I attended a student nurse conference. I arrived 15 mins late as I got lost trying to find the entrance (typical) and when I got there, in a room full of possibly 60 people, I didn't recognise a single person from my course. That was until I saw two familiar faces of two lovely girls I met on the last study days at university for a research project that worked on mindfulness to help student nurses be more aware of their own feelings. If you ask me, these study days were so beneficial and should be available to all nurses, as the pressure of the job in itself can be so demanding on our mental health.
So before the conference started, they wanted to have an idea of the audience and funny enough, when they asked about who was a paediatric student nurse, I was the only one to put my hand up! (I wanted to hide)
I came into the conference having no idea about the topics of discussion, still knackered from the 3 night shifts I had just finished the morning before. First theme totally surprised me, and it couldn't have been a better topic to start with. The guy introduced himself, he himself was a student nurse, if I remember correctly, studying to be a nursing associate. The title of the presentation: "bipolar and me", and yes, it was precisely about that. He explained his journey, the ups and downs. We touched a lot on the downs, depression, his attempts at commuting suicide, hospital admissions and generally how being bipolar affected his life, it was amazing and heavy! I was definitely sitting there taken aback by a lot of these discussions but never wanting to leave the room as he had warned prior to the presentation, should it be too much for some people. Another speaker who was totally amazing to listen to was a man who had fought cancer and has been in the remission phase for a period of time. His cancer funny enough wasn't caused by smoking, drinking or any bad habits but stress! Internalised stress! He had been in an abusive marriage 10 years prior to the diagnosis, it took that long for the cancer to develop, for him to acknowledge all the physical symptoms and go to the doctors about it. Internalised stress...
As you can see it was a full on day, and at the end, we had a bit of what we call in nursing "Schwartz round". A Schwartz round is where staff come together to discuss emotional and social challenges of caring for patients.

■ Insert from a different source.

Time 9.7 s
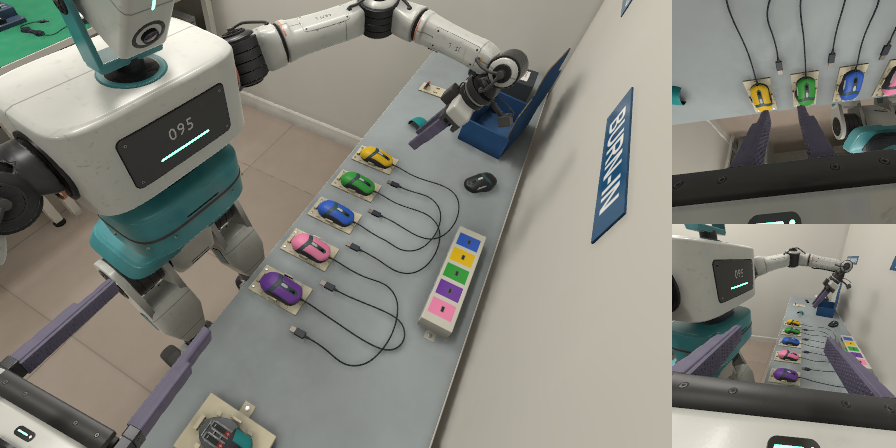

Schwartz rounds were created by Ken Schwartz in 1995. Ken Schwartz was diagnosed with lung cancer despite being a non-smoker and exercising regularly. During his fight, he realised that the human connection between patients and their caregivers was what mattered and made a bigger difference during his illness. He highlighted how compassion and small acts of kindness made "the unbearable, bearable". Days before his death, he founded the Schwartz Center to encourage the caregiver-patient relationships by ensuring patients received compassionate and human care but also ensured nurses got to express and talk about their experiences and struggles.

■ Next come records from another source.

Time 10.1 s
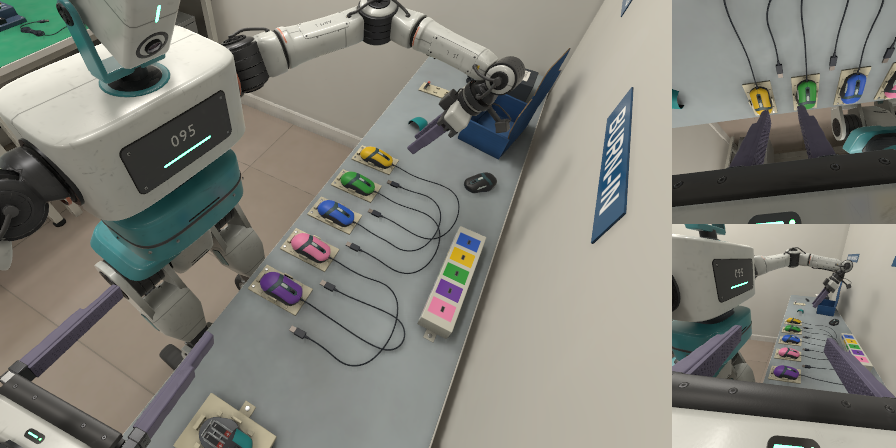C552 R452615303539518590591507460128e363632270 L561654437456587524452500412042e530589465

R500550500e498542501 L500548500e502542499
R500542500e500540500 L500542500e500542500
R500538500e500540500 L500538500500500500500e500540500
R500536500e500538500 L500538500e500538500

This Schwartz round was made a little different: we had 4 speakers describing some of their most personal stories in healthcare as patients themselves, and the little gestures that helped and others that not so much. For privacy purposes I am not able to discuss what was said in this session, however, I can discuss what I did say. For the first time, I spoke up... in a room of so many people.

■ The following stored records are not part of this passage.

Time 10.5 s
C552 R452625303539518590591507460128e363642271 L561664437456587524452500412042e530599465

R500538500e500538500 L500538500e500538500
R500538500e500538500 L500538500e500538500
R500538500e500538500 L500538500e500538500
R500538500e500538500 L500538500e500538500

After hearing all these stories and so many people in the audience expressing their personal believes too, I decided to put my hand up and when asked to speak I simply said: "I totally resemble with Jonathan's (made up name) story. I, myself, tried to overdose long ago, to be honest I have never said this out loud, but when it did it happen, I witnessed probably the best and the worst of the healthcare services. I was made to feel judged by the lady that cannulated me, by constantly questioning me as to why I had done it, and that I was so beautiful and young that I could find any man I wanted to which my reply was that I didn't depend on any man for my happiness but I should depend on myself for it. After, I was seen by a doctor who was so attentive in the little things I said. I expressed to this doctor I was getting a headache from the noise in the waiting area outside and after half an hour, she came back to me to take me somewhere else where I had a bed and could rest whilst I waited for my blood test results. It was a small gesture to something I wasn't paying much attention to that she did recognise and made those hours in the hospital so much better."
As I was speaking up I could feel my face going red, my body heat increasing, trembling and my eyes somewhat watery. It wasn't easy, but I've always had the confidence to speak up about my story as I want to encourage others to do the same, never did I think I would be able to do it in front of so many people, some of which were so familiar from university including academic staff from placement. I was the last one to speak up, and after this, the most amazing and beautiful thing happened. One of the girls sitting next to me that I had met at the University study days, was writing something in her notepad, then she turns it to me and I read the most beautiful message (picture below). I gave her a massive hug as I was obviously so touched by the whole situation, and still am now as I am writing this. The point is, fight against your fears, speak up, spread awareness, there are so many people going through so many struggles, that it is things like this, that can sometimes make someone feel as if they are not alone. I had the courage to speak up in front of so many people, some of which support me in my nursing career, and despite how hard it was, I left feeling better than I had thought. Not going to lie, I was super emotional for the rest of the day, maybe because I was reliving certain experiences and doing something I never thought I could, yet, I don't regret one bit, if anything it has made me stronger.